Mitochondrial DNA (mtDNA)
Mitochondrial DNA (mtDNA, or less common mDNA) is DNA that is found in Mitochondria. Mitochondria is the part of organic cells that produce most of the cellular energy by converting organic materials into Adenosine Triphosphate (ATP) via the process of oxidative phosphorylation. Typically nuclear DNA determines the function a cell, however mitochondria have their own DNA and are assumed to have evolved separately (Endosymbiotic theory).
Mitochondrial DNA (mtDNA) analysis is useful in forensic cases in which nuclear DNA is insufficient for short tandem repeat (STR) typing. Shed body, head, and pubic hairs with no cellular material (hair follicle) attached to the root bulb and aged skeletal remains are the samples most commonly analyzed for mtDNA because nuclear DNA is not recoverable from these tissues. Usually a cell has hundreds or thousands of mitochondria which can occupy up to 25% of the cell's cytoplasm, and each mitochondrion contains 1-10 mtDNA molecules. The high copy number of mtDNA molecules found in each cell is one reason why mtDNA is recoverable from hairs and old skeletal remains.

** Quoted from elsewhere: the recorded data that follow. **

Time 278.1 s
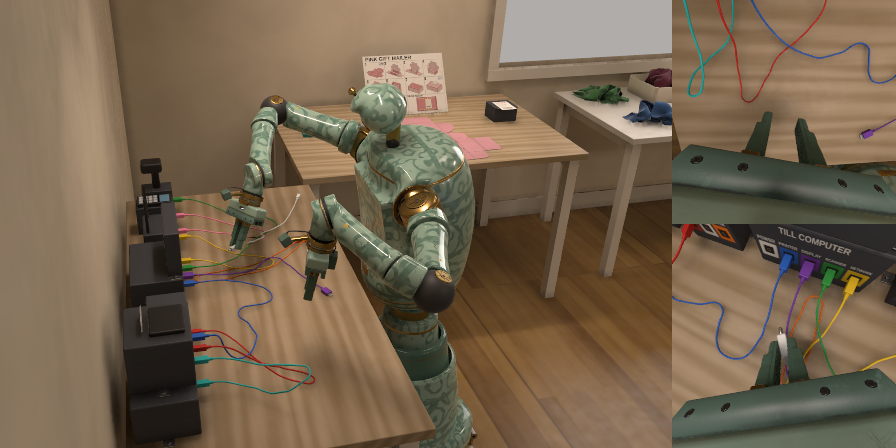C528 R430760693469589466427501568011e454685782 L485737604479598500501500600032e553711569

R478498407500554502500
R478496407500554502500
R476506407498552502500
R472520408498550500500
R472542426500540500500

Mitochondria in the sperm from the father are typically destroyed by the female egg cell immediately after fertilization, leaving behind only mtDNA from the mother. In 1999 it was reported that paternal sperm mitochondria (containing mtDNA) are marked with ubiquitin to select them for later destruction inside the embryo (Sutovsky et. al. 1999). Therefore the mother's mtDNA is passed on to the next generation; the fathers is typically not. However, it has also been proven that about 1-2% of a person's mitochondria can be inherited from the father.

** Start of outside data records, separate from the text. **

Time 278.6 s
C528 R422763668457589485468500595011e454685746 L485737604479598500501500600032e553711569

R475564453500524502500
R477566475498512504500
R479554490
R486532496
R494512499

Comparison of Mitochondrial DNA to Nuclear DNA
Number of Copies - There are only 2 Nuclear DNA Molecules in each cell as opposed to 100's to 1000's of Mitochondrial DNA per cell.
Inheritance - mtDNA is typically passed on only from the mother during sexual reproduction (mitochondrial genetics), meaning that the mitochondria are clones. This means that there is little change in the mtDNA from generation to generation, unlike nuclear DNA which is inherited from both the Mother and Father and changes by 50% each generation.
Location - Both Nuclear DNA and mtDNA are located in all cells except red blood cells. Nuclear DNA is located in the nucleus of a cell, and mtDNA is located in the mitochondria of the cell.
Structure and Composition - Both Nuclear DNA and Mitochondrial DNA have a double helix structure composed of Adenine (A), Cytosine (C), Guanine (G), Thymine (T). Nuclear DNA are linear molecules composed of 46 chromosomes and 3 billion nucleotides. Mitochondrial DNA are circular molecules and only contain 16,569 nucleotides.